Mon Apr 01 2024
What happening during metagenome sequence result to actual feature
Sequencing (reads ⇒ contigs)
We can get original “reads” from metagenome sequencing results. The reads or so called are usually scattered and broken. Then we assemble high quality reads to contigs, which we considered as part of continued sequences containing enough information.
Many tools are useful in assembling reads to contigs, including:
- IDBA-UD (doi:10.1093/bioinformatics/bts174)
- MEGAHIT
- MetaSPAdes
- Ray Meta: handy for huge data
In this process, any database (for labeling name/function) will NOT be used. IDBA-UD, for example, only use de Bruijn graph approach which may detect just base alignment information especially at connecting part.
Labeling (contigs ⇒ genes)
The contigs are still unable to be treated as units for further analysis.
As we learned in Biology lessons: Genes exhibit degeneracy, which means the codons encoding same amino acid may differ. This feature also brings up with codon usage bias in species. However, this is beyond the scope of our current discussion. Moreover, most mutations in gene sequences, even if they alter the protein sequence, do not necessarily affect its function.

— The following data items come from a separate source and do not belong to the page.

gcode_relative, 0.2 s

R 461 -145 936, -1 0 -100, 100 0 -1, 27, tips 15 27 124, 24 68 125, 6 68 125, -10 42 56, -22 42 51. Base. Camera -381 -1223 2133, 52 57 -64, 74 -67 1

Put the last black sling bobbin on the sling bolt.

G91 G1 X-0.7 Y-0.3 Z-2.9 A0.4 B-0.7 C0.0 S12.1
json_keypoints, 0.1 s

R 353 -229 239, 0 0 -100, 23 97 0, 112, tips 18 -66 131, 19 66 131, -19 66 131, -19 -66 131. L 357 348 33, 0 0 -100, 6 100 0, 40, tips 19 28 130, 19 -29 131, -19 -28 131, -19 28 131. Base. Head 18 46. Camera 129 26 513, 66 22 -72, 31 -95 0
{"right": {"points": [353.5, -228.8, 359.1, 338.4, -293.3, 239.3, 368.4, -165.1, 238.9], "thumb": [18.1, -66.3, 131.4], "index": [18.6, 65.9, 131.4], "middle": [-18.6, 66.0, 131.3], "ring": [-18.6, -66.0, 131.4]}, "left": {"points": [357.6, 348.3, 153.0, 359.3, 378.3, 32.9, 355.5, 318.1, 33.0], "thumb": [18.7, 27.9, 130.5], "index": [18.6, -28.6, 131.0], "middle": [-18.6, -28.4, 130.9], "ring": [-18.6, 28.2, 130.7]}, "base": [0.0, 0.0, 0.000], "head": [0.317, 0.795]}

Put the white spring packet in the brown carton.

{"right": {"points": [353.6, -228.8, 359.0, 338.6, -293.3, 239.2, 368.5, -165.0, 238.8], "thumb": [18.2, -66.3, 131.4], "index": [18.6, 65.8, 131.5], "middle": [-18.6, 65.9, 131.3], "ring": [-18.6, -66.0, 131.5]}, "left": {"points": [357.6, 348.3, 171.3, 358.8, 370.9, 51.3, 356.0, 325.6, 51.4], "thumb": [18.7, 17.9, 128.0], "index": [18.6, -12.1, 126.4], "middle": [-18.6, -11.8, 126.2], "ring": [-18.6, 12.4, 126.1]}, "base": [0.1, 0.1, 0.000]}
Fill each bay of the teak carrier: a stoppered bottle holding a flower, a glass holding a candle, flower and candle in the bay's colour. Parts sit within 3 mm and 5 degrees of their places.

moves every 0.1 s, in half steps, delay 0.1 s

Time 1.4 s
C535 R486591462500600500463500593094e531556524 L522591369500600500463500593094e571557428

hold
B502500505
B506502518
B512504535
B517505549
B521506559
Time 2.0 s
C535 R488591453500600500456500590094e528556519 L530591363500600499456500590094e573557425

After considering those facts, many contigs, even with differences, should be treated as one unit (with abundance) in following analysis.
Thanks for previous work, there are many powerful databases containing quite a lot genes that have been studied their sequences (genotype) and functions (phenotype) already. It is convenient to classify those contigs into genes reasonably by sequence alignment.

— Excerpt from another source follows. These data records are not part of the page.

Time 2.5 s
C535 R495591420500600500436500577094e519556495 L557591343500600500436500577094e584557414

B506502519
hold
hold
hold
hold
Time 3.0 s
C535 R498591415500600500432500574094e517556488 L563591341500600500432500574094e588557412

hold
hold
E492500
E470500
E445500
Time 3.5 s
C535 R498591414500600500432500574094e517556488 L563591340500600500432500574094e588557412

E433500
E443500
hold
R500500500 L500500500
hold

But there will still be quite a few contigs not in databases playing important roles in research. Here is where Sequence clustering would be used. Many algorithms and methods apply on those unnamed contigs, grouping them as units for further analysis. CD-HIT as well as many other tools are designed for this process.

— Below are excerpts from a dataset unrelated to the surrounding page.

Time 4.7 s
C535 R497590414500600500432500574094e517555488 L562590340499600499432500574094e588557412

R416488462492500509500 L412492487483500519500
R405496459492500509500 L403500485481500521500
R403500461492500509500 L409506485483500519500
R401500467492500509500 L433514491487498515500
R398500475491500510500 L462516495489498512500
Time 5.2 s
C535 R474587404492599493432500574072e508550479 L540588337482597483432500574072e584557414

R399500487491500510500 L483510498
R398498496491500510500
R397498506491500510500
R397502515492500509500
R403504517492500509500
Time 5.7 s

Now we have acknowledged variance on genes level but abundance of each gene. Noting that, it is reads instead of contigs aligned to specific gene which count for the abundance of the gene. It is reasonable to use reads instead of contigs since contigs actually ignore the abundance of reads directly from original sequence result. Contigs only concentrate on the reads’ elongation and try to get continuous sequences as long as possible. SOAPaligned (short oligonucleotide alignment program) is an improved ultrafast tool for short reads alignment and suitable for this case.
CAGs (genes ⇒ gene groups)
Co-abundance gene groups (CAGs) are clusters of genes that tend to have similar abundance patterns across different samples. Such as abundance increasing/decreasing asynchronously, as well as other more complex pattern, across different samples.
Group genes by that is reasonable because genes may be functionally related, so that the abundance asynchronously changes based on the function is strong or not in different samples. In other words. Grouping genes based on their functional relationships is a reasoned approach, as gene abundances may vary asynchronously across different samples, reflecting the varying strengths of their functions. This method acknowledges that genes with similar roles may exhibit coordinated changes in expression levels in response to diverse biological contexts, thereby providing insights into the underlying regulatory mechanisms and functional dynamics.